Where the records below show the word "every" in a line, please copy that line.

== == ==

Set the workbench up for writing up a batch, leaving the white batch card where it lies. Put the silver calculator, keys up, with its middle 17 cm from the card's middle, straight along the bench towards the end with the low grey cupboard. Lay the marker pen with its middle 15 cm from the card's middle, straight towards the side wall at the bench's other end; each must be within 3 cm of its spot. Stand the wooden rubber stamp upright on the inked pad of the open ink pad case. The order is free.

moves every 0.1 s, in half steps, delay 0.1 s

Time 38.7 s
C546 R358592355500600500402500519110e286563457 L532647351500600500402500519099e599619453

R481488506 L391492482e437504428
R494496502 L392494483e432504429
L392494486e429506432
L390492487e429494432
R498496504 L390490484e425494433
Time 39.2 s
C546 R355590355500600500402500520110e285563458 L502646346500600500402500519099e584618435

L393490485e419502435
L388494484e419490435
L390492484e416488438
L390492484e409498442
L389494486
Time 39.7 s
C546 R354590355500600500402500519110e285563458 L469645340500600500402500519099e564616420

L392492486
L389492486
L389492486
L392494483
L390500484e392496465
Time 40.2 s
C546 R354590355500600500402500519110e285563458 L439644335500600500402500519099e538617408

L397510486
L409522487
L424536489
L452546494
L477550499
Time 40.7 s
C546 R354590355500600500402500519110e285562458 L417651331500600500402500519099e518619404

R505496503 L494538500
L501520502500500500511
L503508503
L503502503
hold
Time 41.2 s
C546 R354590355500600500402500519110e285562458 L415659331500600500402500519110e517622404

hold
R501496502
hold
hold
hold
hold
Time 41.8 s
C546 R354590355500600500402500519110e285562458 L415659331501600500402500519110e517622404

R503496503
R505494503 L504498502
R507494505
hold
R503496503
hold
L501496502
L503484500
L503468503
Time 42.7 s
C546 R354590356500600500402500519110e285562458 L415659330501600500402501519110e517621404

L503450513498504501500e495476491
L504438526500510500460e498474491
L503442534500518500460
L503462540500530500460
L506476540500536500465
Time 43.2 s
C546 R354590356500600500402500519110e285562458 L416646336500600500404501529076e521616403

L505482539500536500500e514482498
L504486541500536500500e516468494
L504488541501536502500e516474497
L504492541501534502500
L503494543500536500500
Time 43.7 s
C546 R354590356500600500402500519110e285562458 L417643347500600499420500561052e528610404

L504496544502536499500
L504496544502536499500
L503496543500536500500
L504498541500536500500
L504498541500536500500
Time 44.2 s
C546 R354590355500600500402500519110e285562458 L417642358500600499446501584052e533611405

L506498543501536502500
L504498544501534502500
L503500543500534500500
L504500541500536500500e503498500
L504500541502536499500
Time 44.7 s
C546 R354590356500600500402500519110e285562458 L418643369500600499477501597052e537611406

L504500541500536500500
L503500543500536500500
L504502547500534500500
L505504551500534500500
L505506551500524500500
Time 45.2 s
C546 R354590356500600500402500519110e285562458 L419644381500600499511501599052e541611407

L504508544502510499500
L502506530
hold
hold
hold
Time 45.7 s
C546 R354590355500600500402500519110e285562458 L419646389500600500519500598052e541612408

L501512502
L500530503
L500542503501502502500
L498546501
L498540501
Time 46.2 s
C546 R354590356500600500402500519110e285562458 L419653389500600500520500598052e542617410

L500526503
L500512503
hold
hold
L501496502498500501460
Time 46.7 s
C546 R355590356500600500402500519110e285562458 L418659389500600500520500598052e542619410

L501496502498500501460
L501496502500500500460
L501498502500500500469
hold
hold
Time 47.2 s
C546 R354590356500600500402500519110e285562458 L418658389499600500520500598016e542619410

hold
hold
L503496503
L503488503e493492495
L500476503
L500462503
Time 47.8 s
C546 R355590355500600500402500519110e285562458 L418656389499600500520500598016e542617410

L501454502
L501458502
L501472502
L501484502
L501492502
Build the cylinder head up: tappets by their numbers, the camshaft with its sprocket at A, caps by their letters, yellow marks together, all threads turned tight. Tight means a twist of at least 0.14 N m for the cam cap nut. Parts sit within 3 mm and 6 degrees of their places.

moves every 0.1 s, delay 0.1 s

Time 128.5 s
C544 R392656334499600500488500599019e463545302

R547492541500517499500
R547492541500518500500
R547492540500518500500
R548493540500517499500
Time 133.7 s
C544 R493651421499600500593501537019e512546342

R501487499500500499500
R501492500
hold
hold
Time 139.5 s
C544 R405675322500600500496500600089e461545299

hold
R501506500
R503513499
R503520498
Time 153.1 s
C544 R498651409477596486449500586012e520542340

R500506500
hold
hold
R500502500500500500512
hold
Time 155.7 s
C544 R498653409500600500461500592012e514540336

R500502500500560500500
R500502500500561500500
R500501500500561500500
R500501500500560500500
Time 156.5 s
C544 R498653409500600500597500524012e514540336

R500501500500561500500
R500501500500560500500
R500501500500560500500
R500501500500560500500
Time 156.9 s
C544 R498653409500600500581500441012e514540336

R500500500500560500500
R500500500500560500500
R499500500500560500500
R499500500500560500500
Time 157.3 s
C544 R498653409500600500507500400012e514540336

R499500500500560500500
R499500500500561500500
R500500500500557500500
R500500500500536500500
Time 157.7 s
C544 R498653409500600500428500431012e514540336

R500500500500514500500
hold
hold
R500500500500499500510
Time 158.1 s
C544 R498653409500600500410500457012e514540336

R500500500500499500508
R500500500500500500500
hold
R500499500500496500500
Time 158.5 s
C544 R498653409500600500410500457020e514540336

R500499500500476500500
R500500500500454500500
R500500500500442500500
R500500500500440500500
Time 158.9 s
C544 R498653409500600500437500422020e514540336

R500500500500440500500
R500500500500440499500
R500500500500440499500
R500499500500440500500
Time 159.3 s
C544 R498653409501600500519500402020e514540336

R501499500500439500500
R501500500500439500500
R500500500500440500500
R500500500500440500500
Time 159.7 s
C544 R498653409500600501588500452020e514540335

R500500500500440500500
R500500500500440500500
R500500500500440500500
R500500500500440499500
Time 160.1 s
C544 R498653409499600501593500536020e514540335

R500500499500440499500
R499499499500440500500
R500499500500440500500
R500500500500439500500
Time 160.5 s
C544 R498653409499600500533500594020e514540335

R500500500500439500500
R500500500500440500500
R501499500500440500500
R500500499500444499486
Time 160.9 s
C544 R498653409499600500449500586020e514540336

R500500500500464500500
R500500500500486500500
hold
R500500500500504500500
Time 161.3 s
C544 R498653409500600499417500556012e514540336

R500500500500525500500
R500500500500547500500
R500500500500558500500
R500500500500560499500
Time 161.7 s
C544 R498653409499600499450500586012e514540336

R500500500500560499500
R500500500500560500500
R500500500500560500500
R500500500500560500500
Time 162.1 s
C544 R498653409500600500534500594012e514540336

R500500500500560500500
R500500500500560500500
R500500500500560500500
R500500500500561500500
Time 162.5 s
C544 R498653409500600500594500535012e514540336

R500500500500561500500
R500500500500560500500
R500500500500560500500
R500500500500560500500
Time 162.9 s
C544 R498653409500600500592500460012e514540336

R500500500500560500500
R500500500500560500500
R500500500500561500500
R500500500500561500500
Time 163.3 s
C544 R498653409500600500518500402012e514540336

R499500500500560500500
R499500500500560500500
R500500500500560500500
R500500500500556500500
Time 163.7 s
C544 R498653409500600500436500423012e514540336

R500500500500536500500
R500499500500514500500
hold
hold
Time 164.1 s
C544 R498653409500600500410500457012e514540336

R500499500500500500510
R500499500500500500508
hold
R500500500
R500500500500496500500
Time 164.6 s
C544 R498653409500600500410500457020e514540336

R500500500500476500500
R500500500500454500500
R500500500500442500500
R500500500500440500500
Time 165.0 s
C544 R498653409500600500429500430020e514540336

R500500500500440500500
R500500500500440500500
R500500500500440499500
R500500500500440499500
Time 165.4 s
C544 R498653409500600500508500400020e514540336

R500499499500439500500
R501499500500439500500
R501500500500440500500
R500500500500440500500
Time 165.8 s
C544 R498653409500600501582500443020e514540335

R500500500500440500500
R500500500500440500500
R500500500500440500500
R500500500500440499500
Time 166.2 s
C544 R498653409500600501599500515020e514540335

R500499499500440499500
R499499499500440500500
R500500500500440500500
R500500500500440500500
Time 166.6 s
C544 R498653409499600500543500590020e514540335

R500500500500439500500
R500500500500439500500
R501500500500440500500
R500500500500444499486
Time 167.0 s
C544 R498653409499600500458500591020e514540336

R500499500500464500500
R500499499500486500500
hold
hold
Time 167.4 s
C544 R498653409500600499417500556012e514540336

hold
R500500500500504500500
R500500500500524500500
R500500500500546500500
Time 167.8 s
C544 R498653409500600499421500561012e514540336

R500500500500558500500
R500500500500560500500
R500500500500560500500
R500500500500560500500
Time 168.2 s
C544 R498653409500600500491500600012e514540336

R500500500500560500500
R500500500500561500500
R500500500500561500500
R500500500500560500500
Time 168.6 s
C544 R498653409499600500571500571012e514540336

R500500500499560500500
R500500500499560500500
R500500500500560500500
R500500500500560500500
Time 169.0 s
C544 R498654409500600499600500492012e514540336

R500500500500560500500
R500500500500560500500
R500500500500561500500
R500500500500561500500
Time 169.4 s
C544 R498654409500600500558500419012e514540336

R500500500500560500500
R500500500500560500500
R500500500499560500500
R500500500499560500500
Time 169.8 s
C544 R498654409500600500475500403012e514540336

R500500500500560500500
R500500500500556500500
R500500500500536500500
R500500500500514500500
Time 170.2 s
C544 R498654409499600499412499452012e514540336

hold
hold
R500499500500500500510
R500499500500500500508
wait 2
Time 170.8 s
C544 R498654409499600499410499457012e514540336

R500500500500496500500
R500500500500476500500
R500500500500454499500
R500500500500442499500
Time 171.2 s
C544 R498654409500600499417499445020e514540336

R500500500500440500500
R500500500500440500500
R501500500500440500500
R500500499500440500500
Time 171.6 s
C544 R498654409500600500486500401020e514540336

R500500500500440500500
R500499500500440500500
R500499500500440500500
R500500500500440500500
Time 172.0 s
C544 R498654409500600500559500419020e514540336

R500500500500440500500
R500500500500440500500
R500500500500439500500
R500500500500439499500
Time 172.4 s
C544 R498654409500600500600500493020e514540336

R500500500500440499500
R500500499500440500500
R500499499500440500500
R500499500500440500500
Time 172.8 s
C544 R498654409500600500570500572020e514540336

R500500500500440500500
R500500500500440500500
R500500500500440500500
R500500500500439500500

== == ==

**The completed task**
moves every 0.1 s, in half steps, delay 0.1 s
moves every 0.1 s, delay 0.1 s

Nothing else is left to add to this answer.